Cytokine-Primed MSCs Enhance Antitumor Immunity-Associated Gene Expression Without Promoting AML Cell Growth.

Purpose: Mesenchymal stromal cells (MSCs), while regarded as promising immunomodulatory tools, have raised concerns in recent studies for their potential to promote tumor growth or facilitate immune evasion. These risks are particularly relevant in hematologic malignancies, where MSCs have been used to mitigate graft-versus-host disease or support hematopoietic engraftment. This study aimed to evaluate the effects of cytokine-primed MSCs on acute myeloid leukemia (AML) cells, with a focus on both safety and immunomodulatory efficacy.

Materials and methods: Wharton's jelly-derived MSCs were primed with interferon-gamma (IFN-γ), interleukin-6, lipopolysaccharide, and tumor necrosis factor-alpha, followed by co-cultured with AML cell lines. AML cell viability was measured by CCK-8 assay. RNA sequencing and qPCR were performed to assess gene expression profiles under each priming condition.

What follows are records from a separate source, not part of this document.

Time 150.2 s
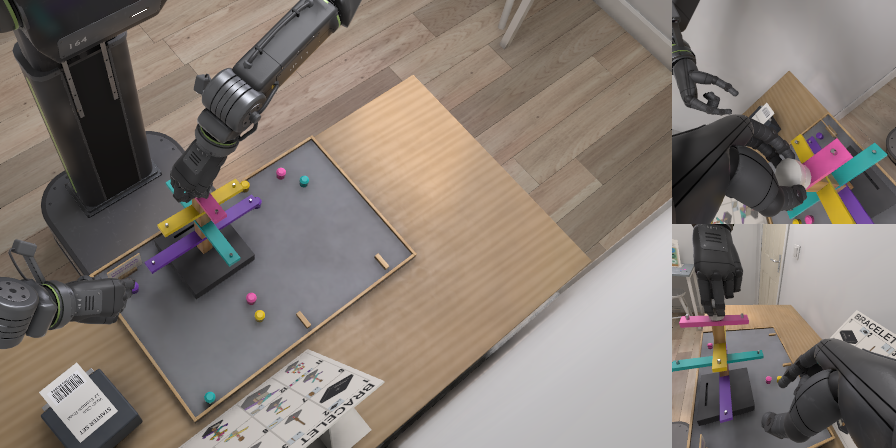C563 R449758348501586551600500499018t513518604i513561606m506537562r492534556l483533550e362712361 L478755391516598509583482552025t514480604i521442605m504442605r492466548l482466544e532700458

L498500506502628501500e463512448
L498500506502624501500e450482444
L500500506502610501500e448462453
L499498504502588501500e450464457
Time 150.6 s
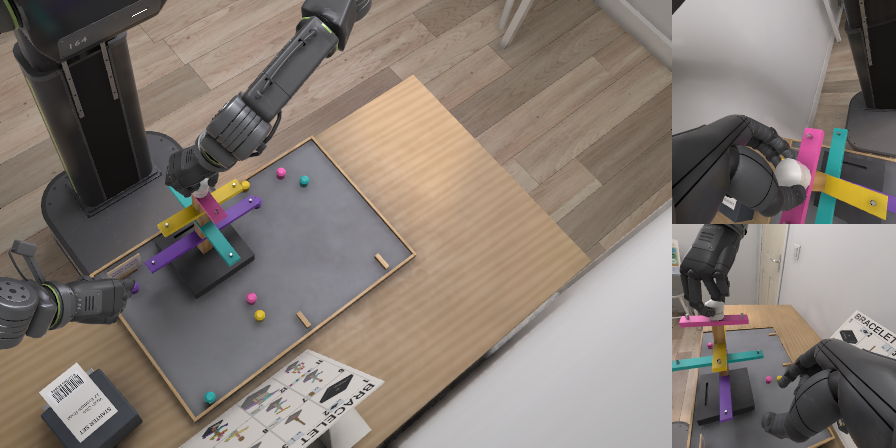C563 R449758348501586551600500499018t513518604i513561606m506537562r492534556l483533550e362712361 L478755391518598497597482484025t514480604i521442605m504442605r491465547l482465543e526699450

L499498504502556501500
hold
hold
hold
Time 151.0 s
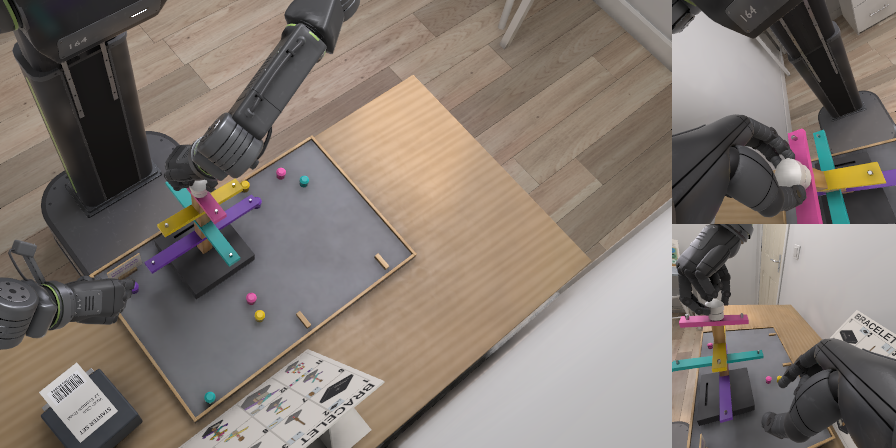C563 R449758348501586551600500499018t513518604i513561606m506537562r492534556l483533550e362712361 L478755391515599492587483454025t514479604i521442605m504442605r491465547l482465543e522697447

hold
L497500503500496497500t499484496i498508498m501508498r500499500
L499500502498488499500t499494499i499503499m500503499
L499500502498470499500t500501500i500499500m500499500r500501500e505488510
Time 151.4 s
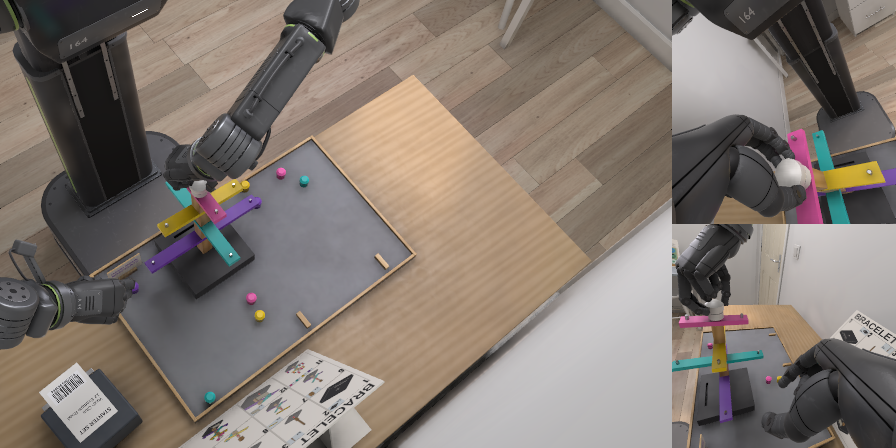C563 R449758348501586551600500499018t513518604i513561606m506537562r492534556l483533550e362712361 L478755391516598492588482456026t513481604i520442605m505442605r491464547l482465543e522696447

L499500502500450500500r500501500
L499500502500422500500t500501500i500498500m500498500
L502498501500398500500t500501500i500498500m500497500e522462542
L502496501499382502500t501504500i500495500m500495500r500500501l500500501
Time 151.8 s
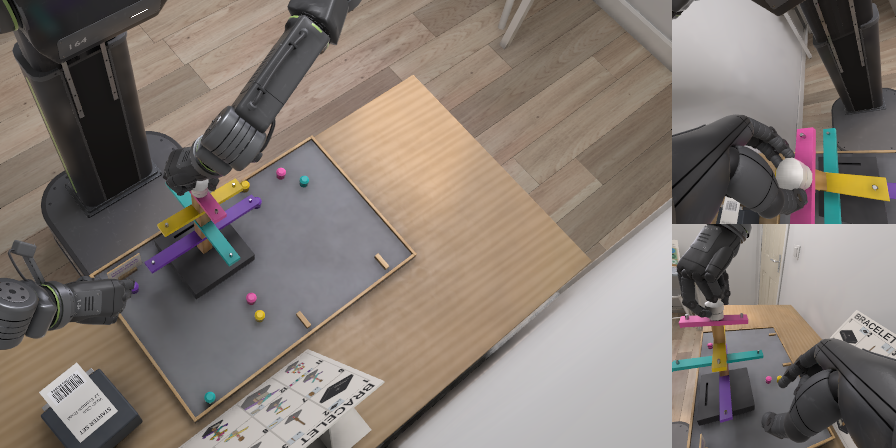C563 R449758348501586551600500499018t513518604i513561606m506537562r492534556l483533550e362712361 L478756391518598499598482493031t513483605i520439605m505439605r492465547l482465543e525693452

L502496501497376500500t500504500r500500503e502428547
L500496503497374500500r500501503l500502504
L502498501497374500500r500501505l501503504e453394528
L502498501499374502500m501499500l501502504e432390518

Results: Cytokine priming MSC did not result in significant changes in AML cell viability (p > 0.05), supporting the safety of this approach. Meanwhile, IFN-γ priming significantly upregulated genes involved in immune modulation and apoptosis, including IDO1, TNFSF10, ICAM1, and chemokines CXCL9, CXCL10, and CXCL11.

Conclusion: Cytokine priming, particularly with IFN-γ, enhanced the immunomodulatory gene expression of MSCs without promoting AML cell proliferation. Although direct cytotoxic effects were not observed in co-culture experiments, the absence of increased leukemic cell growth under any priming condition supports the biological safety of this approach. These findings provide a strong foundation for further in vivo studies to assess the therapeutic applicability of primed MSCs in hematologic malignancies while ensuring oncologic safety.